I think SNAFU is more like a combination of anyhow and thiserror into a single crate, rather than Stack Error which leans more heavily into the "turnkey" error struct. Using the Whatever struct, you get some overlap with Stack Error features:

- Error message are co-located.

- Error type implement std::error::Error (suitable for library development).

- External errors can be wrapped and context can easily be added.

Where Stack Error differs:

- Error codes (and URIs) offer ability for runtime error handling without having to compare strings.

- Provides pseudo-stack by stacking messages.

Underlying this is an opinion I baked into Stack Error: error messages are for debugging, not for runtime error handling. Otherwise all your error strings effectively become part of your public interface since a downstream library can rely on them for error handling.

lilyball•10mo ago
If the macros only exist to get file and line information, you could do the same thing by using `#[track_caller]` functions combined with `std::panic::Location` to get that same info. For example, `stack_err!` could be replaced with

  impl StackError {
      #[track_caller]
      fn new_location(msg: impl Display) -> Self {
          let loc = std::panic::Location::caller();
          Self::new(format!("{}:{} {msg}", loc.file(), loc.line()))
      }
  }
such that you call `.map_err(StackError::new_location("data is not a list of strings"))`. A macro is nice if you need to process format strings with arguments (though someone can call `StackError::new_location(format_args!(…))` if they want), but all of your examples show static strings so it's nice to avoid the error in that case.
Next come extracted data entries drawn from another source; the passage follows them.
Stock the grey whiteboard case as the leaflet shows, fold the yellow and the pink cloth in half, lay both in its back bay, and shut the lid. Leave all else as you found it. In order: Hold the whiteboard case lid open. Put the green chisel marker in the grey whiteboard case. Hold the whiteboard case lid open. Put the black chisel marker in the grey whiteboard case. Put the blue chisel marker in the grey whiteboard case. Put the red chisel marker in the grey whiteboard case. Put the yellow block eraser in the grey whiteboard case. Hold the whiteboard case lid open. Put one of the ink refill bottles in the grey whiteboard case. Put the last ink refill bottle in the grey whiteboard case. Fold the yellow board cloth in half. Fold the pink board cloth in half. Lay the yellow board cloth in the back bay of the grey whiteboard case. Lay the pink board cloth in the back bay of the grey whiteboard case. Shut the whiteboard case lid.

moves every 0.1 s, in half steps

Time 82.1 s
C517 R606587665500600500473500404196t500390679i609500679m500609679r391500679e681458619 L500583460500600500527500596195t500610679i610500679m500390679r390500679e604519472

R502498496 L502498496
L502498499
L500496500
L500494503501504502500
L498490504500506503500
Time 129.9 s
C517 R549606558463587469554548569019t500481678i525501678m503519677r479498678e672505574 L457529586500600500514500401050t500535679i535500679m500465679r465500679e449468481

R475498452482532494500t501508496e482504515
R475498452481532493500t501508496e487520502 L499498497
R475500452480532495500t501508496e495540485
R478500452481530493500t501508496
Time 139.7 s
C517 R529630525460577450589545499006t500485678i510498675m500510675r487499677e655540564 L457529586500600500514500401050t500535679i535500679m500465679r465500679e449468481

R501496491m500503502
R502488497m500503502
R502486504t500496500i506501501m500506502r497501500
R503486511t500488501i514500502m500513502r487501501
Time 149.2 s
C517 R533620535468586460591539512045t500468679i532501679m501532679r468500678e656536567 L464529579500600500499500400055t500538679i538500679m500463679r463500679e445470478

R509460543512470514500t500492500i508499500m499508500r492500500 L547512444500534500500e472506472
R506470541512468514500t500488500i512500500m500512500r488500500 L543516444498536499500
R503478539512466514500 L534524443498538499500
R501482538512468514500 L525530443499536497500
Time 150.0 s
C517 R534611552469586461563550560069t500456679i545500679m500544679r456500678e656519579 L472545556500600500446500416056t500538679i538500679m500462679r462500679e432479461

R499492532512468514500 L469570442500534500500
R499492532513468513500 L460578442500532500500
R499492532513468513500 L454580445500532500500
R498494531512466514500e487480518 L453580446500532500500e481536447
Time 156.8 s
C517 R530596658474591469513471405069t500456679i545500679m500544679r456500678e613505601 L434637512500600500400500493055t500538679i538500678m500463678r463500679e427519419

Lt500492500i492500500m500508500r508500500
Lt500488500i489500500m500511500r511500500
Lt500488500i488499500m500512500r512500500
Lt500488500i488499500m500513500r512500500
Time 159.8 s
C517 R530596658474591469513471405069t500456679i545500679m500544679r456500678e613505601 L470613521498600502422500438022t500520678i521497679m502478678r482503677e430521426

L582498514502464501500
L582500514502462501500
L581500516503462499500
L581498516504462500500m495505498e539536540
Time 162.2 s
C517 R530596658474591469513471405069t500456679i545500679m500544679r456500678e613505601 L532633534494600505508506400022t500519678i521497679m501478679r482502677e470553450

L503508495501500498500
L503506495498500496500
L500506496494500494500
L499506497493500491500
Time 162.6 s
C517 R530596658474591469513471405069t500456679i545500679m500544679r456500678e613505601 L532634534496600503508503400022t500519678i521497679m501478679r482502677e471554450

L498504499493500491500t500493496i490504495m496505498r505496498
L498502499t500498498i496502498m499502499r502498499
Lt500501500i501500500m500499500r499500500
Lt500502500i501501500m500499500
The use of `std::panic::Location` also means instead of baking that into a format string you could also just have that be an extra field on the error, which would let you expose accessors for it, and you can then print them in your Debug/Display impls.

Speaking of, the Display impl really should not include its source. Standard handling for errors expects that an error prints just itself with Display because it's very common to recurse through sources and print those, so if Display prints the source too then you're duplicating output. Go ahead and print it on Debug though, that's nice for errors returned from `main()`.

garrinm•10mo ago
Thanks for the insight, I wasn't aware of `track_caller`. I'll definitely be looking into this. I was scratching my head trying to figure out how to make file and line number usage consistent and customizable, this looks like the answer!

You're also right that this will pretty much eliminate the need for macros.

That's also a very key insight about Display vs. Debug printing. I'll be looking into that as well.

Thank you for the thoughtful reply.

DavidWilkinson•10mo ago
Dei here, from the team behind Error Stack [1] (a similarly named existing, context-aware error-handling library for Rust that supports arbitrary attachments). How does Stack Error, here, compare?